At he time I worked with a Brighton fan who thought he would play for England, I have an idea that he was called into U-21/23 squads, but I think injuries and possible lack of real pace put paid to his chances. He was called the Tank at Brighton.

It was great to see his return to Roots Hall, both as a player and manager, Clark was a true Southend stalwart and always worth a listen when he's the co commentator on BBC Essex. Not a waffler like Phillips, and I'd like to hear his views more often on the club that is at his heart.

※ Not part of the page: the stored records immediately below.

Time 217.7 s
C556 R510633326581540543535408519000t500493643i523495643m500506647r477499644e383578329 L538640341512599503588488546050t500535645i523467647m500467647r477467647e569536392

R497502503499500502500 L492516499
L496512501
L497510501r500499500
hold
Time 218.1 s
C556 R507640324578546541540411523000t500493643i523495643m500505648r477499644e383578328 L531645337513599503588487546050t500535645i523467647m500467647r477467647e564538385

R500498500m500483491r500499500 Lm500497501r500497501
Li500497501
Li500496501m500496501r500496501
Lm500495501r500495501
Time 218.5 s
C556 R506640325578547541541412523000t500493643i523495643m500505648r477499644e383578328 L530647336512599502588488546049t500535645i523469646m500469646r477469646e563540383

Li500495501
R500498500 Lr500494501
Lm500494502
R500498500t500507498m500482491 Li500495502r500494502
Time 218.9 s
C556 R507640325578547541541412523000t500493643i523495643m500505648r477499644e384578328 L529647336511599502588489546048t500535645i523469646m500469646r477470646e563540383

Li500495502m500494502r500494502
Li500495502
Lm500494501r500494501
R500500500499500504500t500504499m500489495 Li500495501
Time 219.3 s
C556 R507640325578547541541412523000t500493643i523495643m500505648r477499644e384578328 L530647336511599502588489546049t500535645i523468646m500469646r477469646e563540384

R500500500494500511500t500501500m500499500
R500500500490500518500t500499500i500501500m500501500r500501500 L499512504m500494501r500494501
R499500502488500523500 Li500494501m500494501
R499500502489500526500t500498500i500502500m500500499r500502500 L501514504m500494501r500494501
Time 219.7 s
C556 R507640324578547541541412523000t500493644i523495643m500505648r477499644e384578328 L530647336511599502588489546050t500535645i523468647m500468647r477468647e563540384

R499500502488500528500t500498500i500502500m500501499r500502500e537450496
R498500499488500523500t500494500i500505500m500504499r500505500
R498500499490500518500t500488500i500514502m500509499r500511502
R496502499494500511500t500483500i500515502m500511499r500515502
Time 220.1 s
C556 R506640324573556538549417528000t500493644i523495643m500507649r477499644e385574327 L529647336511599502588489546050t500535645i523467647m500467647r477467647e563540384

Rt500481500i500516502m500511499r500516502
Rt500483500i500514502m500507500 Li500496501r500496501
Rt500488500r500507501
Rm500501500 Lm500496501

I've no wish to indulge in a witch hunt with the dissenters but I'd be interested to hear their views as to why he shouldn't be in. Where I've voted no I have tried to give some justification rather than a no comment.

A definite for the HoF IMO.
 

Southend Neil

First XI
Joined
Nov 27, 2008
Messages
357
A yes for me because of the reasons given above. Also his management contribution at such a young age musn't be understated.

To be fair I think people may have voted no because to be honest we have had a few better defenders, however he should be in as he more than meets all the other criteria.